Opinião

Alienação fiduciária compartilhada: o que esperar da caducidade da MP 992/2020?

Autores

  • Alberto Malta

    é sócio-fundador do escritório Malta Advogados professor de Direito Imobiliário da Universidade de Brasília (UnB) presidente da Comissão de Direito Imobiliário da Ordem dos Advogados do Brasil Seccional do Distrito Federal mestre em Direito Estado e Constituição com ênfase em Direito Imobiliário Registral pela UnB pós-graduado do programa de Master in Business Administration em Gestão de Negócios de Incorporação Imobiliária e Construção Civil pela Fundação Getulio Vargas (MBA/FGV) pós-graduado em Direito Imobiliário pelo Instituto Brasiliense de Direito Público (IDP) e árbitro da Câmara Brasileira de Arbitragem na Administração Pública (Cambraap).

  • Júlia Scartezini

    é sócia do escritório Malta Advogados membro da Comissão de Direito Imobiliário da Ordem dos Advogados do Brasil Seccional do Distrito Federal aluna especial do programa de pós-graduação em Direito da Universidade de Brasília (UnB) coordenadora do blog "Imobiliário em Foco" e membro do grupo de estudos "Constitucionalismo Fraternal" sob a orientação do ministro Carlos Ayres Britto.

  • Carlos Müller

    é graduando em Direito pelo Instituto Brasiliense de Direito Público (IDP) e especializado em Processo Legislativo.

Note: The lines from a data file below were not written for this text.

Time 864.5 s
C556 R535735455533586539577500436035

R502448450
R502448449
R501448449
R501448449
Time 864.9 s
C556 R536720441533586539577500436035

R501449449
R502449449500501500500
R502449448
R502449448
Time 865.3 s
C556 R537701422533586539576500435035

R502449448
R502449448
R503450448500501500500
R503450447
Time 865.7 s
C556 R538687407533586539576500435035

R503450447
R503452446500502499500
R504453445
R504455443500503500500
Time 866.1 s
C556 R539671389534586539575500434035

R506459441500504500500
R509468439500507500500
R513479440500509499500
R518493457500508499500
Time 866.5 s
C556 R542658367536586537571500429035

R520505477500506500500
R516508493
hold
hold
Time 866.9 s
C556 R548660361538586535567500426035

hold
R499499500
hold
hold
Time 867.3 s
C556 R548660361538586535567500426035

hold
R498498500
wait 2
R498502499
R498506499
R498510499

18 de novembro de 2020, 6h07

A Medida Provisória (MP) 992, de 2020, foi publicada no Diário Oficial da União em 16 de julho deste ano. O objeto da proposta era amplo, contemplando: 1) o compartilhamento de alienação fiduciária; 2) a concessão de crédito a microempresas e empresas de pequeno e de médio porte no âmbito do Programa de Capital de Giro para Preservação de Empresas (CGPE); 3) o crédito presumido apurado com base em créditos decorrentes de diferenças temporárias pelas instituições financeiras e pelas demais instituições autorizadas a funcionar pelo Banco Central do Brasil; e 4) a dispensa do cumprimento de exigências de demonstração de regularidade fiscal nas operações praticadas pelo Banco Central do Brasil em decorrência do disposto no artigo 7º da Emenda Constitucional nº 106, de 7 de maio deste ano.

Este artigo abordará, em especial, a regulamentação acerca da alienação fiduciária compartilhada.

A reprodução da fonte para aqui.